Partager sur Pinterest Un vaccin COVID-19 a contribué à améliorer la santé mentale de nombreuses personnes en réduisant les inquiétudes concernant le développement de la maladie.Getty Images

  • Les personnes qui ont reçu leur première dose du vaccin COVID-19 ont amélioré leur santé mentale, rapporte une nouvelle étude.
  • Cependant, ceux qui ne l’ont pas reçu sont encore plus affligés.
  • Les experts disent que les vaccins offrent l’espoir de mettre fin à la pandémie.
  • Ils contrecarrent également le sentiment d’impuissance face à la maladie.

Vous êtes-vous senti soulagé lorsque vous avez reçu votre première dose du vaccin COVID-19 ? Une nouvelle étude publiée dans la revue PLOS ONE suggère que c’est un sentiment commun chez de nombreuses personnes aux États-Unis.

Les participants à l’enquête ont signalé moins de dépression et d’anxiété après avoir reçu la dose initiale du vaccin.

Cependant, ceux qui n’avaient pas encore reçu leur première dose ont en fait déclaré ressentir plus de détresse mentale.

Pour l’étude, l’auteur principal Francisco Pérez-Arce, Ph.D., économiste au Centre de recherche économique et sociale (CESR), et son équipe de recherche ont interrogé 8 003 adultes qui ont participé à l’étude Learn about the United States, que People de partout aux États-Unis font l’objet d’une enquête.

Les participants ont été interrogés périodiquement entre le 10 mars et le 31 mars 2021. Tous ont terminé au moins deux cycles d’enquête.

On leur a demandé de répondre à des questions sur leur statut vaccinal et leurs niveaux de dépression et d’anxiété sur la base du questionnaire de santé du patient en quatre points (PHQ-4).

Les chercheurs ont ensuite analysé les résultats pour déterminer les changements dans les scores PHQ-4 des participants après la première dose du vaccin COVID-19.

Les chercheurs ont découvert que les personnes qui avaient reçu leur première dose de vaccin entre décembre 2020 et mars 2021 présentaient un risque de dépression légère de 4 % inférieur.

Ils avaient également un risque de dépression majeure de 15 % inférieur.

En revanche, ceux qui n’avaient pas encore été vaccinés ont commencé à se sentir plus anxieux et déprimés.

Cependant, les auteurs ont noté que ceux qui étaient en rémission après la vaccination étaient également plus susceptibles de tomber gravement malades ou de mourir.

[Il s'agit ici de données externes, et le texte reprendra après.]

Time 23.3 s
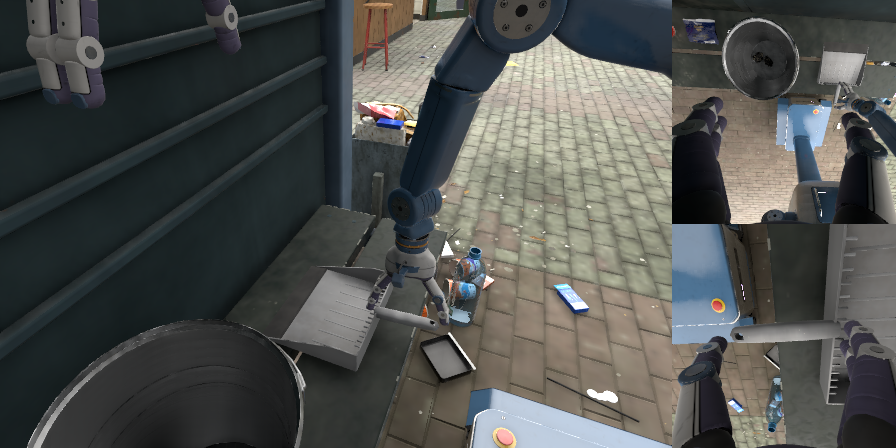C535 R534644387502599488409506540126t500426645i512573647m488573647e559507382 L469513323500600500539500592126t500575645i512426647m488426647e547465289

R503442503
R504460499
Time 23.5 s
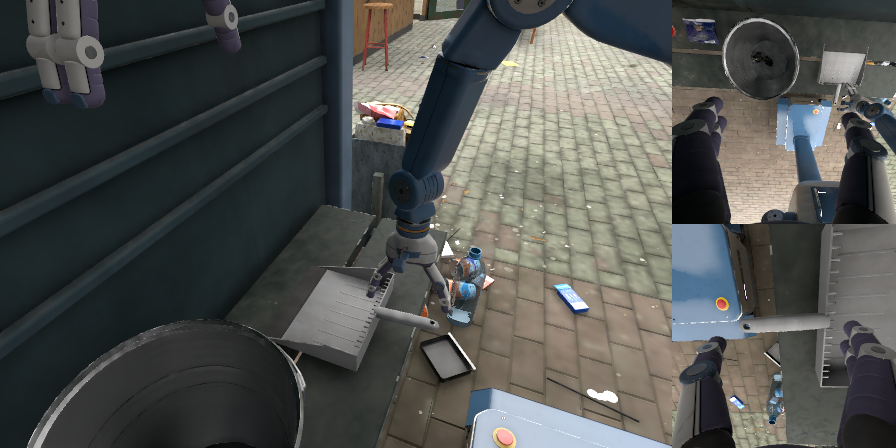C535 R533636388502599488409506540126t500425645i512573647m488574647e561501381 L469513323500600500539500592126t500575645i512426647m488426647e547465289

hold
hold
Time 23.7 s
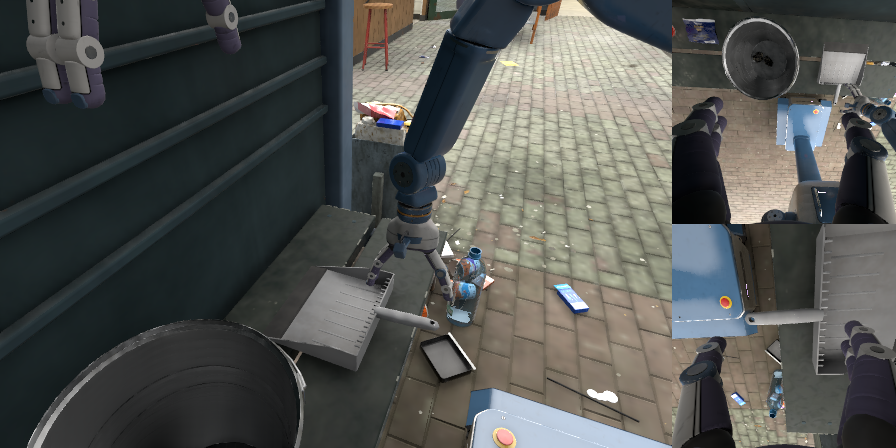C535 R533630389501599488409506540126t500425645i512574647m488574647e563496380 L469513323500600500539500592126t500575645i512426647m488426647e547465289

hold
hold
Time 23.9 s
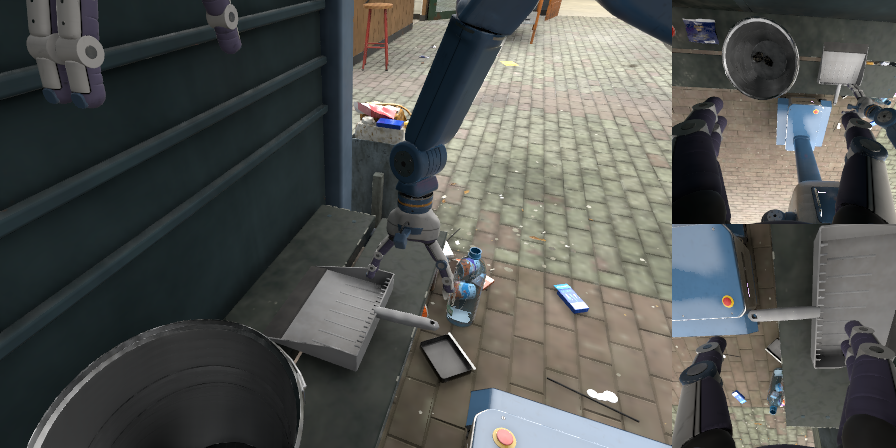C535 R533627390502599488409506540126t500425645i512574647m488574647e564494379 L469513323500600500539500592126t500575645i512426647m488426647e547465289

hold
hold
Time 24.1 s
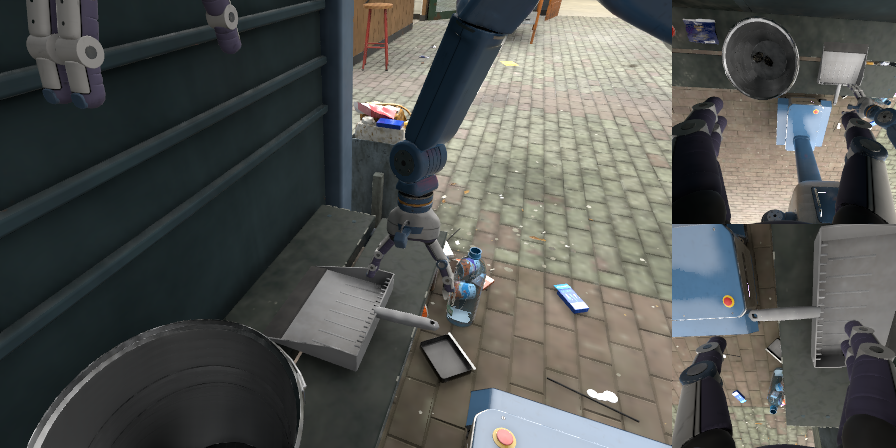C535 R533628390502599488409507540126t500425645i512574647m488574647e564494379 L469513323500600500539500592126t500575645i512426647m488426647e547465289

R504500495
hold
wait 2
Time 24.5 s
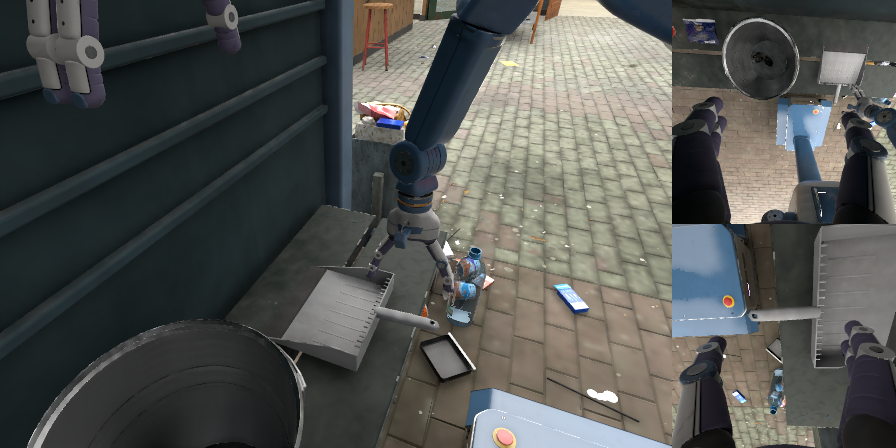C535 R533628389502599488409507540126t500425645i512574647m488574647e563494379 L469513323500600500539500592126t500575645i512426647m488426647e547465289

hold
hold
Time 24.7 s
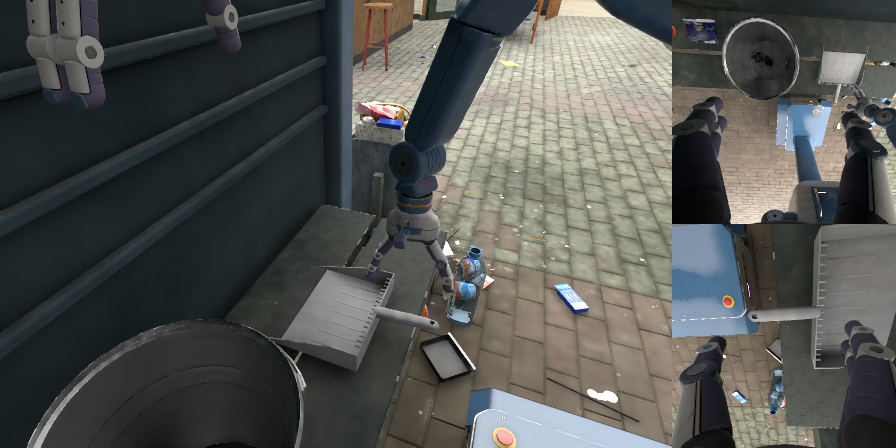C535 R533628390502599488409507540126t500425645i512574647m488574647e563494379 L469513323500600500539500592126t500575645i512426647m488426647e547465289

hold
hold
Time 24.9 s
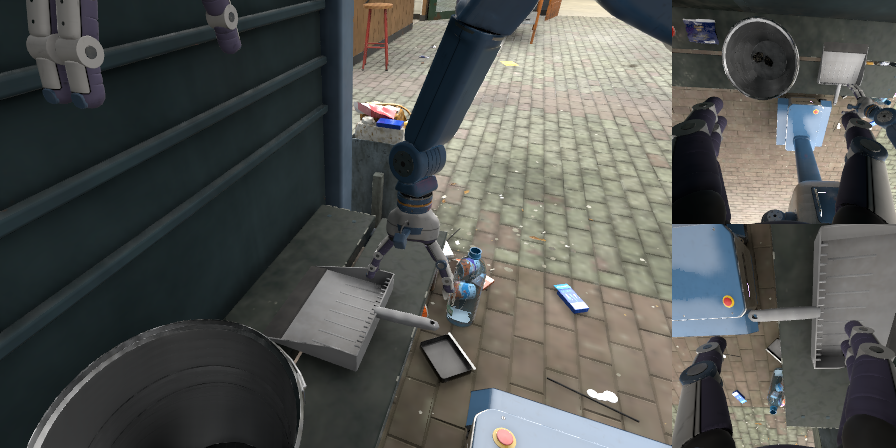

Jennifer A. King, professeure adjointe et codirectrice du Center for Trauma and Adversity de la Case Western Reserve University, DSW, LISW, a déclaré qu’elle pense que la santé mentale des gens s’est améliorée grâce à l’espoir que les vaccins offrent.

« Dans l’ensemble de la démographie, nous constatons une augmentation des symptômes d’anxiété, des symptômes dépressifs et, plus particulièrement, des taux alarmants de symptômes liés aux traumatismes », a-t-elle déclaré.

« Ajoutez à cela le chagrin des pertes importantes (décès, pertes financières, perte de contrôle, perte d’identité), l’isolement et l’isolement forcés, et les niveaux de stress élevés et continus associés à tout cela, et il est facile de voir pourquoi beaucoup d’entre eux nous ne sommes pas d’accord. »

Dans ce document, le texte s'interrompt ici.